Currim was born on 20 November 1940 in Bombay, India, and after receiving his primary education travelled to Switzerland, in 1955, to complete his secondary studies. His wealthy relatives, owners of an umbrella manufacturing plant in Mumbai, supported his early years while he pursued his education in Europe and then in the USA.

He emigrated to the United States in 1958 and studied engineering mathematics and chemical engineering at the University of Michigan receiving dual degrees in 1961. In 1963, he received an Master of Arts in physics from Harvard University before continuing studies for a doctorate in mathematics at the University of Colorado, which he received in 1970.

He completed his medical degree at the University of Brussels in 1979 whereupon he returned to the United States to sit for the Connecticut State Medical Board exam. Successful, he received his license to practice family and internal medicine. More importantly, his practice of homeopathic medicine began as he also passed the Connecticut State Homeopathic Medical Board exam. Later, he served as the chairman of the same Board for several years.

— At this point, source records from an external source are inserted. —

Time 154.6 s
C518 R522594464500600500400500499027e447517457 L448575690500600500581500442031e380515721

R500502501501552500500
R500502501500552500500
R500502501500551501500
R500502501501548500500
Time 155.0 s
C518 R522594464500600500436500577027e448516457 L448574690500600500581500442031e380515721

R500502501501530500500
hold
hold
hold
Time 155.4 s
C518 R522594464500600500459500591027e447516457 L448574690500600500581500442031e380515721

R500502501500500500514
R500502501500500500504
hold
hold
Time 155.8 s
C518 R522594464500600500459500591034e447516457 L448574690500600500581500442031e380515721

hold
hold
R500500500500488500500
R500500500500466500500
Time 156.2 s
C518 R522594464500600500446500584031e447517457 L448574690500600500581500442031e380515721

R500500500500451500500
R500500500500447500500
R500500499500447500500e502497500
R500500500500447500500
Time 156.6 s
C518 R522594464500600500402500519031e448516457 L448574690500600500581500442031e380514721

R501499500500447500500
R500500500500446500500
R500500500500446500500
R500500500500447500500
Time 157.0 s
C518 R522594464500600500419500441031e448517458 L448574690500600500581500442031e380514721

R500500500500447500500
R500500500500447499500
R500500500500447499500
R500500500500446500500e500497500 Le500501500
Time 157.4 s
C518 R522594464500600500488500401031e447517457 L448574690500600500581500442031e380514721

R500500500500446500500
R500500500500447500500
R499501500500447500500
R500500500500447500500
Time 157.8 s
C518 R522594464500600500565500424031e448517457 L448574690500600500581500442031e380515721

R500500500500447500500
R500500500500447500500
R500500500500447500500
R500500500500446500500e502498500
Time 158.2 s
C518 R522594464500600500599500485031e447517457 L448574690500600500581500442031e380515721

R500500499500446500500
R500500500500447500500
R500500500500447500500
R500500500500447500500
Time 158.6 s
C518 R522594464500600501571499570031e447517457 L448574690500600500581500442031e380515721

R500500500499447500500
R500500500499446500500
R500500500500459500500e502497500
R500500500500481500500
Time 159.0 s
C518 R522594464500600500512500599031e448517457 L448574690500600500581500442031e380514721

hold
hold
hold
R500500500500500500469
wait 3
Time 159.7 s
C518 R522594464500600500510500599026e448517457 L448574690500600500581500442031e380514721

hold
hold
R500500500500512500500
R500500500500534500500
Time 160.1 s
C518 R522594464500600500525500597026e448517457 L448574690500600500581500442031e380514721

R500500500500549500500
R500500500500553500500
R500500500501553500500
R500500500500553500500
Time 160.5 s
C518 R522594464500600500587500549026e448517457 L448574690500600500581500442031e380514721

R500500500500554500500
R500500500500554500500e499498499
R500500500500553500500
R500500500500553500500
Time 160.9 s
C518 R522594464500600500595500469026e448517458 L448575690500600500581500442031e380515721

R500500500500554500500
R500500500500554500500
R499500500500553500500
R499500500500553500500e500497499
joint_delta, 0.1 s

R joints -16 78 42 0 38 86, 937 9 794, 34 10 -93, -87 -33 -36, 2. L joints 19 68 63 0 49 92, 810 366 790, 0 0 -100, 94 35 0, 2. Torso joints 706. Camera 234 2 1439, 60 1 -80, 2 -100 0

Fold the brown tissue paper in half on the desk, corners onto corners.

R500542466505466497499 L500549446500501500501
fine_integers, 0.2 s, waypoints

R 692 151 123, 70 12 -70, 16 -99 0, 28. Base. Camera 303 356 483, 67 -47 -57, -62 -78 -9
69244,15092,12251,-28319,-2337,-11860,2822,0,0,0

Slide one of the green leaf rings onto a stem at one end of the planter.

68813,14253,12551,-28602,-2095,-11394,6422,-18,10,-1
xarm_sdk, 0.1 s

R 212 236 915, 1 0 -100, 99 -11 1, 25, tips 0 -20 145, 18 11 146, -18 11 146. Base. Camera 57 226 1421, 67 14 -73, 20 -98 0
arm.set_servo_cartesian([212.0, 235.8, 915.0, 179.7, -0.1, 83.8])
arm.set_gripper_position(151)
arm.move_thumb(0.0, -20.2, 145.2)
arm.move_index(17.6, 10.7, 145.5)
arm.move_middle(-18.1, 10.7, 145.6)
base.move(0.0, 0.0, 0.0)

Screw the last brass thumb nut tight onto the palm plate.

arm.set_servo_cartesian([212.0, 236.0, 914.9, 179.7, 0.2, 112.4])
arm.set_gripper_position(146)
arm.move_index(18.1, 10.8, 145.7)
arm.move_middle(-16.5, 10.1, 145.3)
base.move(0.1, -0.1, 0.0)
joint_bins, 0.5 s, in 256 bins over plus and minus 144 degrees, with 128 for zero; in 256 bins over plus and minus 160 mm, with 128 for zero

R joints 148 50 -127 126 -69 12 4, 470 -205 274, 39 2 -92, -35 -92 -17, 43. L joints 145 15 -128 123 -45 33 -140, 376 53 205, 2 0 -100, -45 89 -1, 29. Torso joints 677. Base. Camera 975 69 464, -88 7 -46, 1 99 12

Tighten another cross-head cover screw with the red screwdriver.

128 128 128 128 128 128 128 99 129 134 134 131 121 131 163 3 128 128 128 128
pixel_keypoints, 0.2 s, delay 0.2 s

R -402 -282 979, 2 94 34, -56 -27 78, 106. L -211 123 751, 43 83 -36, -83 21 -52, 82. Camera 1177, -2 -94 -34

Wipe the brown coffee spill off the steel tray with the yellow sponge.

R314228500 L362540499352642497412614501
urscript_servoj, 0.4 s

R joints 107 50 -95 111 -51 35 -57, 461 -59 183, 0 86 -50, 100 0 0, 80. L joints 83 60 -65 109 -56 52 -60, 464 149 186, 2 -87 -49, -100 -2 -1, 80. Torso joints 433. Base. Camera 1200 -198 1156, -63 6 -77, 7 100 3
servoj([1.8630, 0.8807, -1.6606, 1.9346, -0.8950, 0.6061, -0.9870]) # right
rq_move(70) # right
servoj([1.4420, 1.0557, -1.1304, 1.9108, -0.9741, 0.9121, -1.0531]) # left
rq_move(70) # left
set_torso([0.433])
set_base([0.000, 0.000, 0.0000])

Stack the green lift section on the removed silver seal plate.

Dr. Currim was first introduced to homeopathy as a young man when he was cured of intractable asthma by Dr. Pierre Schmidt. It was not until much later that the homeopathic bug bit him a bit deeper. While studying for his PhD in Denver, an unexpected copy of Kent's Lectures on Homeopathic Philosophy mysteriously appeared in his mailbox. The sender was anonymous, though he suspected it came from Schmidt. He opened the book and discovered he'd just met a long lost friend. It was then that Ahmed became resolute in his determination to pursue medical studies.

Currim's literary endeavours included editing The Collected Works of Arthur Hill Grimmer, a compilation of Dr. Grimmer's writings. That project took more than 20 years to complete—it is also available in the German language. Currim served as editor of James Tyler Kent Unpublished Materia Medica which consists of notes from many of Kent's students, revealing remedy pictures never before published. Ahmed wrote Guide to Kent's Repertory, which provides insight into the history of the repertory and explicit instructions on case taking and the repertory search. He was also instrumental in the addition and correction of 11,398 entries inserted into the ‘Synthesis Treasure Edition’, as noted by Kent from his personal copy of the second edition of his Repertory. It also includes 333 handwritten additions from Dr. Kent's copy of Hering's Guiding Symptoms. Much of those ‘additions and corrections’ were discovered when Currim was studying Kent's Repertory with Pierre Schmidt. Ahmed also found Kent's corrections to his Repertory from Kent's personal working copy. Somehow, Ahmed heard this material to be in India—he travelled there finding the material in pieces literally buried in a metal box! Painstakingly he put the pieces together, like a puzzle, all the while comparing them to Kent's own repertory to make sure that they were certainly Kent's corrections. Thus, an updated version of that important reference work saw the light.

Additionally, he penned many articles, taught numerous seminars and shepherded study groups in materia medica, homeopathic philosophy and repertorial studies.

Currim made several major presentations during his busy career. I attended his 2005 LIGA (Berlin, Germany) talk: so deep was his reverence for Kent that during the presentation, which concerned Kent's Repertory, he was overcome with emotion and shed tears.